Profile Image for Jon.
983 reviews15 followers
February 28, 2021
Mall Purchase Night, by Rick Cook, is one of those unremarkable novels that you run into all too often. There's nothing really wrong with the book, other than just being a rehash of all the "There are Elves among us" books that have inundated the bookshelves at B Dalton and Waldenbooks, etc. over the last five or six years.


The title appears to be a pun upon Walpurgis Night, which is one of those times when the beasties are let loose until dawn upon the world. Unfortunately, in Cook's novel, the beasties are loose in the shopping mall every night for weeks, searching for a lost talisman. The only other play upon words that I found to be entertaining in this book was the time when a small magical critter gets caught in one of the containers of topping in an ice cream shop and as it escapes across the counter, the owner asks "What was that?", and the soda jerk replies "A chocolate covered brownie."

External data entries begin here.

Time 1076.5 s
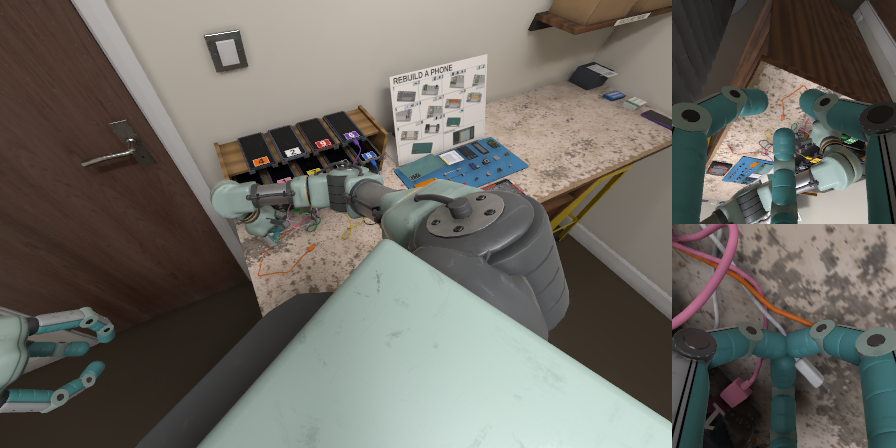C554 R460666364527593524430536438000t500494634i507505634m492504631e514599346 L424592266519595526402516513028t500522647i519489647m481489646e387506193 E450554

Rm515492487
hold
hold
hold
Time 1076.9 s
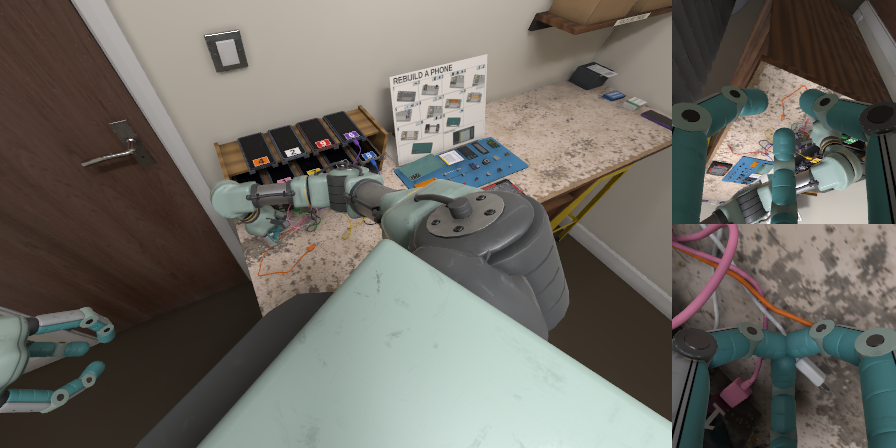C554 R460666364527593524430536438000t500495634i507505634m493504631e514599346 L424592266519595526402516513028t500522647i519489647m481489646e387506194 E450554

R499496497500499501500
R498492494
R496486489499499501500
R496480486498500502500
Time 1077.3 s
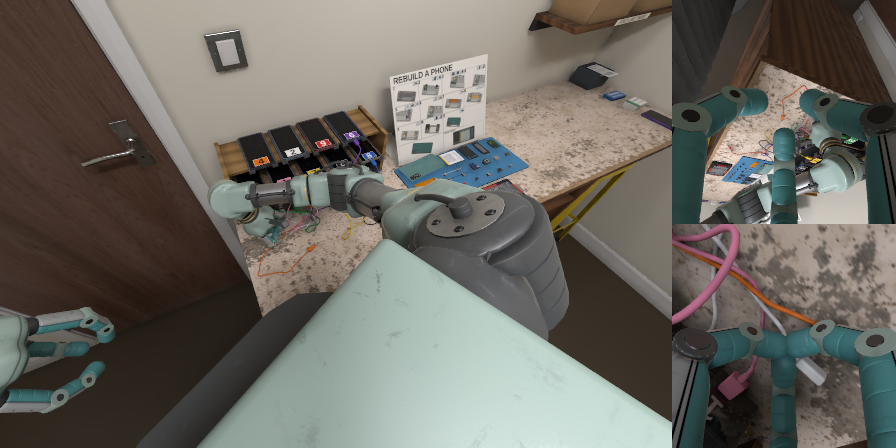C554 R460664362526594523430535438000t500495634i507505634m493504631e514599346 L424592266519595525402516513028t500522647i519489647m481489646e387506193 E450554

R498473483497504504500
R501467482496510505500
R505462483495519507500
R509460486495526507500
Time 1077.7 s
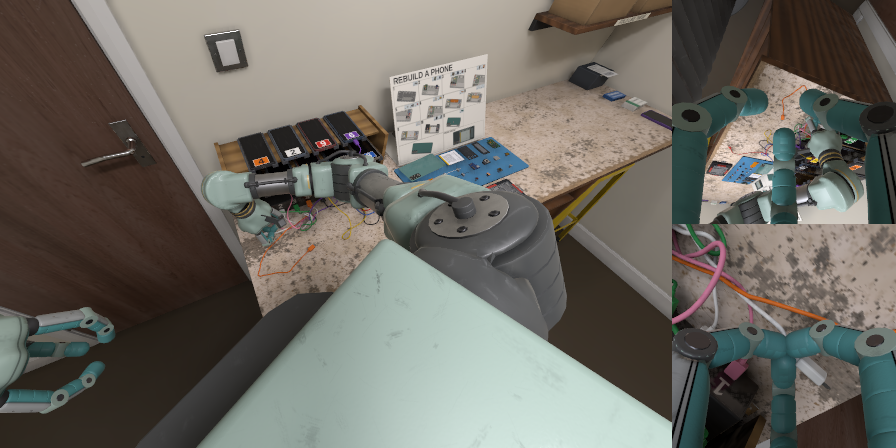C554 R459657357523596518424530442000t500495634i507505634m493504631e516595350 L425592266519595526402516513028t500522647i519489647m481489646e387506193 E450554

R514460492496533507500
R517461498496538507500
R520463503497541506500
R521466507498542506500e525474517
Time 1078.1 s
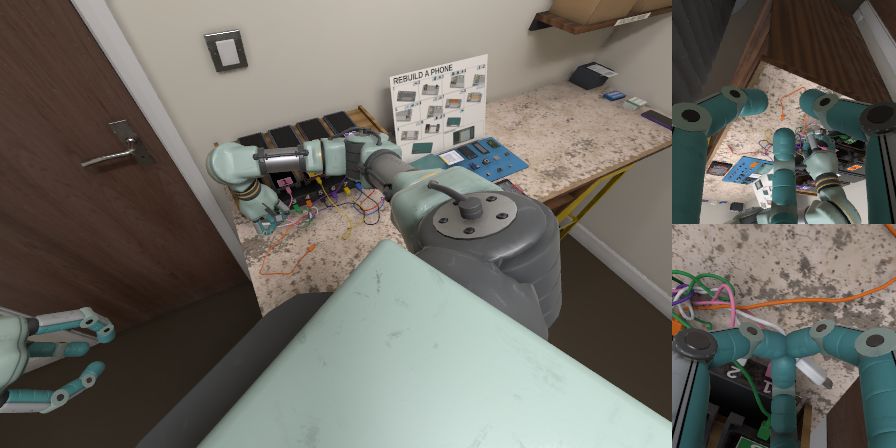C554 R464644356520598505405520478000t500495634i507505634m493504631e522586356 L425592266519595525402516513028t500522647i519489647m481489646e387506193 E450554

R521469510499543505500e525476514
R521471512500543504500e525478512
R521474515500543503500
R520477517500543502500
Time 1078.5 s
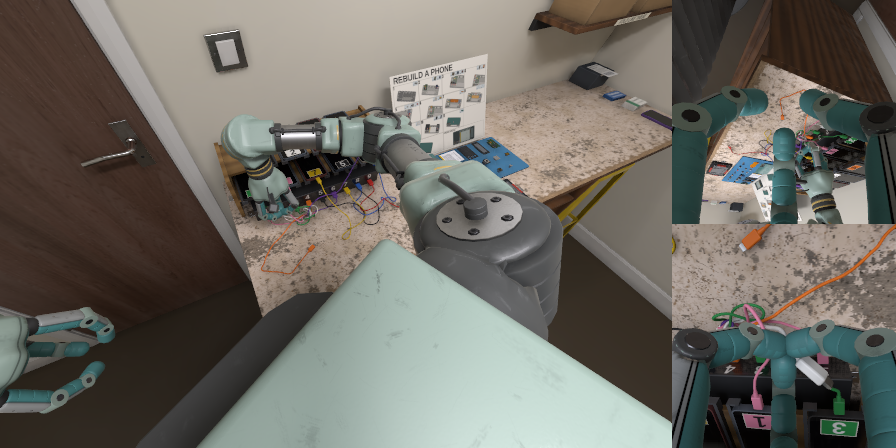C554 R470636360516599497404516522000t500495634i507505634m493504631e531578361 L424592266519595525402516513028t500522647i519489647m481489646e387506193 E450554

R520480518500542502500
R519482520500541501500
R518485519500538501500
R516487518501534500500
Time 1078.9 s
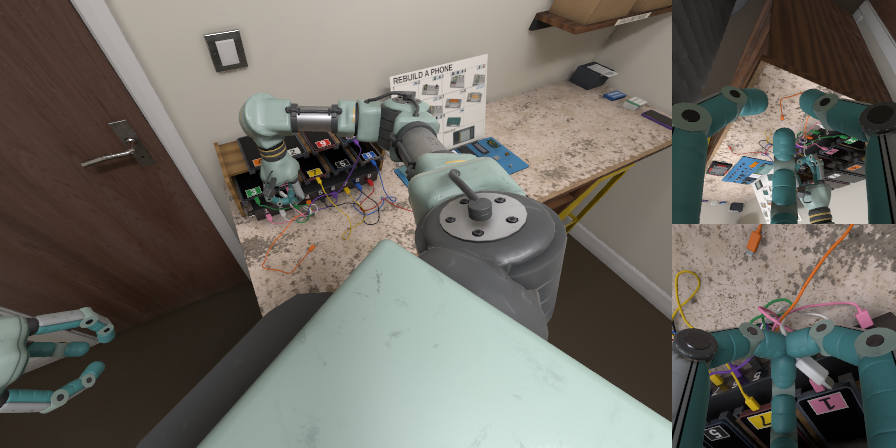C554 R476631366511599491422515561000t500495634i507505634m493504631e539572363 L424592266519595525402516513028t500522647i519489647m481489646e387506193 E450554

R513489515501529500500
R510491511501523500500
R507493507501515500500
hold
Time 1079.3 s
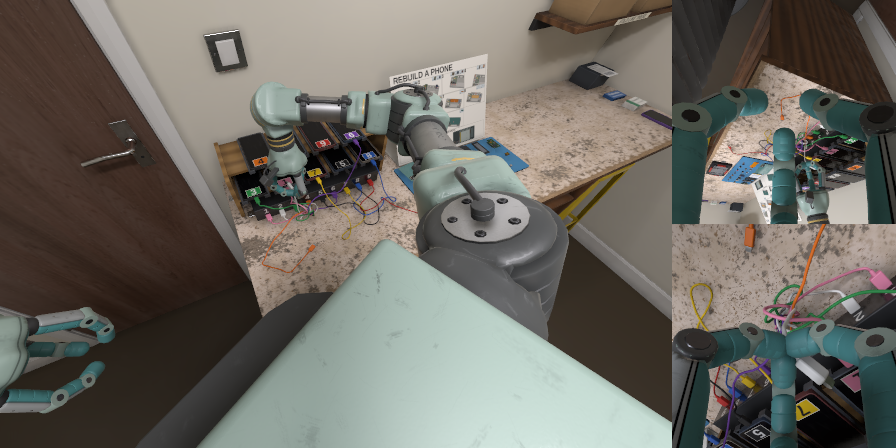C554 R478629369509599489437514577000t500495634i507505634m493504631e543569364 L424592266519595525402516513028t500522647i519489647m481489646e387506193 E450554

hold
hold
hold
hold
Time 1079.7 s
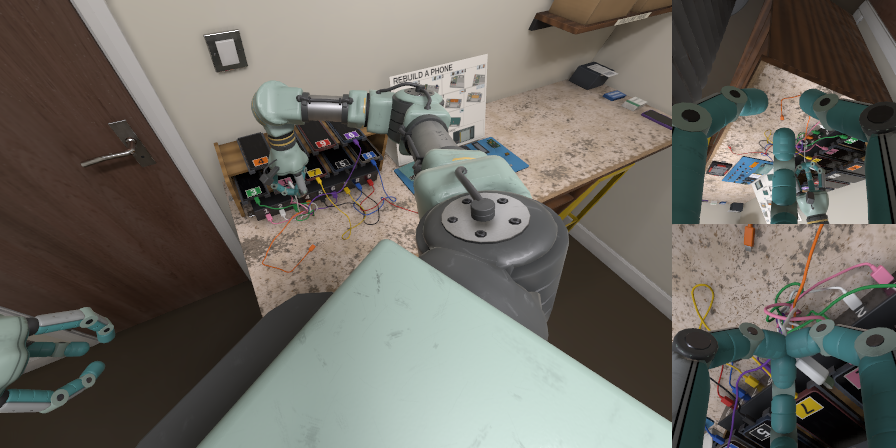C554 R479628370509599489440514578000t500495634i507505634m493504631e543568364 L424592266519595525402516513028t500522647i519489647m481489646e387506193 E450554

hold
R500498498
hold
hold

And that's about as exciting as it gets, with a cast of stereotypical characters, from the gnarly skateboarders to the violent drug lords, the greedy developers, and a hero who manages to do something vaguely brave every so often by mistake, but otherwise drifts aimlessly for three hundred and thirty six pages until the lost talisman, which was there all the time on his girlfriend's necklace, is returned to the faerie realm.

If you're really bored at the airport or bus terminal some time, this one might take your mind off your misery for a bit.
79 reviews
March 22, 2024
I read this several years ago and though I did not keep the book I am glad I at least gave it a read. At the time I was exploring as much off-the-wall fantasy and sci-fi published by Baen Books as I could find, given their publishing books like the Chicks in Chainmail series, Witch Way to the Mall, a few of Spider Robinson's Callahan series, etc.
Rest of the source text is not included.